- Weekly unemployment claims fall from 2,000 to 190,000
- Recurring claims down from 5,000 to 1,655,000
- Fourth Quarter Labor Costs Revised Higher
WASHINGTON (Reuters) – The number of new applicants for unemployment benefits fell again last week, suggesting continued strength in the labor market and pushing the Federal Reserve to raise more interest rates. Financial markets are becoming more concerned that it will continue for a long time.

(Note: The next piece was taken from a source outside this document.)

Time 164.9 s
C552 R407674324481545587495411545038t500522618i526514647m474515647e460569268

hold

Those concerns were further heightened by another report from the Labor Department on Thursday showing labor costs rose much more rapidly in the fourth quarter than previously estimated. Despite heightened risks of recession, the labor market remains tight, keeping inflation high through solid wage growth.

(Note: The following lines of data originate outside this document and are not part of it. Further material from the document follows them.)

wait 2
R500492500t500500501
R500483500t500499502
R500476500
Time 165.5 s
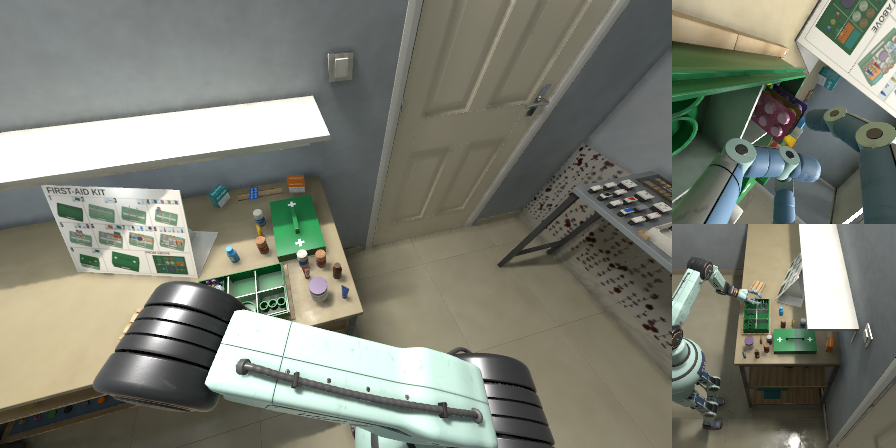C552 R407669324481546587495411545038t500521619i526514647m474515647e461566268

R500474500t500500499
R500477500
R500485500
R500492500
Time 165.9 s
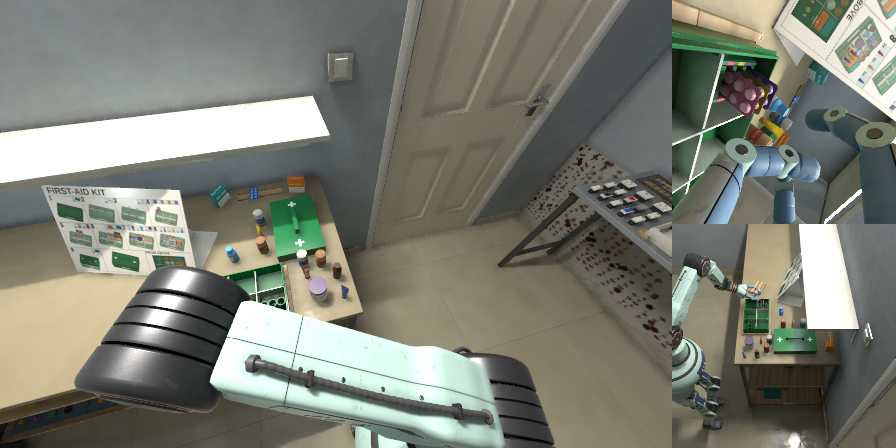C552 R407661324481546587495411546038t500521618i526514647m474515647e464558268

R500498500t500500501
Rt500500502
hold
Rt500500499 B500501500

Christopher Rupkey said: “The labor market has shown minimal job cuts and no new signs of deterioration despite news of layoffs at major tech companies in the past few months, and is expected to continue on rising interest rates. It will strengthen Fed officials’ resolve to slow economic demand.” Chief Economist at FWDBONDS in New York.
Initial claims for state unemployment benefits fell from 2,000 to a seasonally adjusted 190,000 in the week ended Feb. 25, according to the Labor Department. It was the seventh week in a row that claims were below 200,000. Economists polled by Reuters had forecast 195,000 claims in the recent week.
Show 2 more stories
Unreconciled claims fell from 9,297 to 201,710 last week. The decline was led by California and Kentucky. Insurance claims decreased significantly in Michigan, Ohio and Texas. Massachusetts and Rhode Island reported significant increases in claims.
Economists and policy makers say these firms employed too many workers during the COVID-19 pandemic and were not representative of the labor market, mostly in the technology sector. There is no indication yet that the current job cuts have had a material impact on the labor market. overall economy.
Economists also speculate that severance packages are preventing some furloughed workers, most of whom are highly paid, from filing claims. He had 1.9 job openings per unemployed person in December, and those who have lost their jobs can easily find work.
Economists say the seasonality factor, a model governments use to remove seasonal variations from data, may also be keeping bills low. Seasonally adjusted coefficients for 2023 will be updated at the end of March.
But even using alternative seasonal adjustments, economists say the labor market is still tight. Employers generally appear reluctant to let workers go as they have become harder to find during the pandemic.
A survey conducted Wednesday by the Supply Management Institute found respondents’ business sentiment “still favors trying to hire rather than lowering hiring levels.”
Wall Street stocks were mostly trading lower. Dollar rose against a basket of currencies. US Treasury prices fell.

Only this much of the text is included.